I'm getting a little obsessed with West Coast coronavirus vs NYC. I think because people are using it to beat up hyperbolic and omnipresent NY pols, arguing that it proves Friday instead of Monday school closings saved an entire state.
Without defending bad decisions, I don’t think it proves that. I think it proves something far more interesting - that Fortress America is a reckless idea, and why preparedness for a pandemic means we have to actually care if other countries can do it, too.
It’s hard to argue NYC should have shut things down before March 1, the day it detected its first case. Yet by then a lot of things had gone wrong in NYC that hadn’t gone wrong in California, and it was all fallout of decisions made entirely at the federal level and overseas.
To get into it, we now know that - for I’m sure very path-dependent reasons - the West Coast had high exposure to infection via Asia travel, NYC had it via European travel. https://www.nytimes.com/2020/04/08/science/new-york-coronavirus-cases-europe-genomes.html
Because of Trump Administration screwups, neither locality had many tests. And both localities were hobbled by Trump’s CDC rules that these precious tests could only be used when there was a known case or a China travel history. https://emergency.cdc.gov/han/HAN00426.asp
So, everywhere in the US, new cases from travel to the rest of Asia & Europe would be largely missed until testing rules changed on 2/28. The West Coast saw the first case detected in the US, from Wuhan, on 1/20. From then until the end of February...pretty quiet.
This is odd because South Korea, Singapore, Taiwan all had outbreaks in February. Yet despite a *very* long period on the West Coast when we would have missed any US cases stemming from these introductions, we saw no sign of outbreaks.
In fact, when we finally did see community transmission on the West Coast at the end of February, it tied back to *Wuhan.* It’s unclear to me if there were any travel cases from other parts of Asia in February. https://twitter.com/trvrb/status/1239427193945485312?s=20
But this isn’t because the West Coast did anything right! It’s because South Korea, Singapore, Taiwan all kept their cases low, making them less likely to export to other areas. https://www.nytimes.com/interactive/2020/world/coronavirus-maps.html?action=click&pgtype=Article&state=default&module=STYLN_coronahub&variant=show®ion=header&context=menu
Now, NYC. Like California, it had almost no tests, and as in California, there had to be a China connection to test. In Mid-February, even as Italy locked down cities, coughing New Yorkers who’d been there couldn’t get tests. https://gothamist.com/news/coronavirus-spreads-sick-new-yorkers-who-suspect-exposure-say-they-cant-get-tested
Unlike most of Asia, in most of Europe cases were exploding, people were traveling into and out of hotspots and in many countries there was minimal screening or testing. https://www.washingtonpost.com/world/europe/coronavirus-explodes-in-italy-cases-surge-from-3-to-more-than-200-in-a-few-days/2020/02/24/e4640f60-5687-11ea-8efd-0f904bdd8057_story.html
So, on March 1, where were both localities?
By 3/1, the West Coast had spent a month and a half throwing all it had at a series of travel-related outbreaks from China.

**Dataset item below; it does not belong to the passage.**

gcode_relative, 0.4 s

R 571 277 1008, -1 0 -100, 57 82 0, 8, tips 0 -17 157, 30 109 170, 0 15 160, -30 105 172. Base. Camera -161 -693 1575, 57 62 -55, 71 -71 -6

It ended with a nursing home decimated, multiple loci of local spread, and not nearly enough tests. A real "new tactics" moment. https://www.nytimes.com/article/coronavirus-timeline.html
In contrast, on 3/1, NYC found its first case. Four days later, community case. Two weeks later, the first death. Its entire timeline for local action was far more intense and more compressed than California’s. And unlike California, disease was already incredibly widespread.
Did people make mistakes at the local & state level? Wait too long? Yup. But looking at Google’s mobility reports, I’m not seeing at a glance a huge difference in when each locality went to ground. (Admittedly, this is...not the best way to study that) https://www.google.com/covid19/mobility/
I love dunking on pols, but I think it’s key to realize decisions made in Asia, Europe & DC almost certainly had a *much* larger impact on the current size and scope of the respective outbreaks in CA and NY than decisions made a few days apart in March by mayors or governors.
The same federal testing failure affected both. But because South Korea handled its outbreak well, coronavirus didn’t make it to CA to silently reproduce. CA had a smaller, slower crisis. Because Italy handled its outbreak poorly, NYC got a bigger hit and less time to react.
We need international teamwork, not just n95 masks, to stop pandemics. Because mistakes made in Rome blow up New York. Good decisions in Seoul spare California. Fortress America simply won’t work. Because if the feds make even one mistake - like testing - we’re cooked.